68 Aquilae

Observation data Epoch J2000 Equinox ICRS
- Constellation: Aquila
- Right ascension: 20^{h} 28^{m} 24.904^{s}
- Declination: −03° 21′ 28.05″
- Apparent magnitude (V): 6.12

Characteristics
- Evolutionary stage: main sequence
- Spectral type: B9 V:
- U−B color index: −0.20
- B−V color index: −0.06

Astrometry
- Radial velocity (R_{v}): −9 km/s
- Proper motion (μ): RA: +27.242 mas/yr Dec.: −19.118 mas/yr
- Parallax (π): 5.9286±0.052 mas
- Distance: 550 ± 5 ly (169 ± 1 pc)

Details
- Mass: 3.16±0.12 M_{☉}
- Radius: 3.361±0.168 R_{☉}
- Luminosity: 159.8+29.9 −25.2 L_{☉}
- Temperature: 10,641+50 −49 K
- Rotational velocity (v sin i): 138 km/s
- Other designations: 68 Aql, BD−03°4906, HD 194939, HIP 100977, HR 7821, SAO 144468, WDS J20284-0321A

Database references
- SIMBAD: data

= 68 Aquilae =

Star in the constellation Aquila

68 Aquilae (abbreviated 68 Aql) is a double star in the equatorial constellation of Aquila. 68 Aquilae is its Flamsteed designation. It has an apparent visual magnitude of 6.12, which is dimly visible to the naked eye under favorable viewing conditions. The distance to the brighter component is approximately 550 light years based on parallax measurements, and it is drifting further away with a heliocentric radial velocity of –9 km/s.

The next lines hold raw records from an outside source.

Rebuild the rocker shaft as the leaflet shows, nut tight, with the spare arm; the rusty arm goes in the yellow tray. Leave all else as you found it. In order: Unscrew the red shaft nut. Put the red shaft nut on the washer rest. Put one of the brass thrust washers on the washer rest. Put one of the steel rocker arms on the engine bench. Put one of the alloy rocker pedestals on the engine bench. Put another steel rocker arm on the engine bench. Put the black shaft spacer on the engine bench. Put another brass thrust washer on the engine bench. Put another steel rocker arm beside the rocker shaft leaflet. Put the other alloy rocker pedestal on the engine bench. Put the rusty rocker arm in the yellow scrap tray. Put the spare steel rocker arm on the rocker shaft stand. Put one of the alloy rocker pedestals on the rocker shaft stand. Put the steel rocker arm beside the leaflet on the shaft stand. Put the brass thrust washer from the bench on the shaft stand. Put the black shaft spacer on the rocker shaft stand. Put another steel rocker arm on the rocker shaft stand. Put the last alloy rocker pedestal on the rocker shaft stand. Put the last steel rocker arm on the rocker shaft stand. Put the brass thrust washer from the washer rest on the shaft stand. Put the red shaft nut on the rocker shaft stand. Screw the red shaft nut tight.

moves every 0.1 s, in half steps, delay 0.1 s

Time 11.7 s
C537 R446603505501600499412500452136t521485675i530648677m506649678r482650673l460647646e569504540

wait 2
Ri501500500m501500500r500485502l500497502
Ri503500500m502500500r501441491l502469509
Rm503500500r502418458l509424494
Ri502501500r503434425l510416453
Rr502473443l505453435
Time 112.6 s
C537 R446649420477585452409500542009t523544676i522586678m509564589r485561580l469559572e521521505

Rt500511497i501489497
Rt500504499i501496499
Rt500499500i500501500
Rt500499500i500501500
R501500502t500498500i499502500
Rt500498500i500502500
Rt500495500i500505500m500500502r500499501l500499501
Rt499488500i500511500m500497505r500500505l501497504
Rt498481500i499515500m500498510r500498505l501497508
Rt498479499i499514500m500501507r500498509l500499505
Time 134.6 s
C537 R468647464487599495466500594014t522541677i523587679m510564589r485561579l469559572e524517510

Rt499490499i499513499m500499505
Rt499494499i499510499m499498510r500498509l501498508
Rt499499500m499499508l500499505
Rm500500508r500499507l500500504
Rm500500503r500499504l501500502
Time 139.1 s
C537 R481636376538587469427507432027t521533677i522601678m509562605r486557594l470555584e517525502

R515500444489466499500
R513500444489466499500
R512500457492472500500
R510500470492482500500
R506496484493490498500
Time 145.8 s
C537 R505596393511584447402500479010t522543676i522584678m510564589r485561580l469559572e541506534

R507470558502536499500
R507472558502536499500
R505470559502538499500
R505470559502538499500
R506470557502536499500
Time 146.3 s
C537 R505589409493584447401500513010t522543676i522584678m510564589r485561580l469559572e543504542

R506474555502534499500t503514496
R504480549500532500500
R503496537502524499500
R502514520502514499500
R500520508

The stellar classification of the brighter component is B9 V:, matching a B-type main-sequence star. However, the ':' suffix indicates some uncertainty in the classification. It has an estimated 3.2 times the mass of the Sun and 3.4 times the Sun's radius. 68 Aquilae is radiating 160 times the Sun's luminosity from its photosphere at an effective temperature of 10,641 K. The star is spinning rapidly with a projected rotational velocity of 138 km/s.

There is a companion star at a projected separation of 9.00 arcsecond as of 2013. It was first reported in 1939 by R. A. Rossiter when the separation was measured at 9.8 arcsecond. This star has a visual magnitude of 13.70.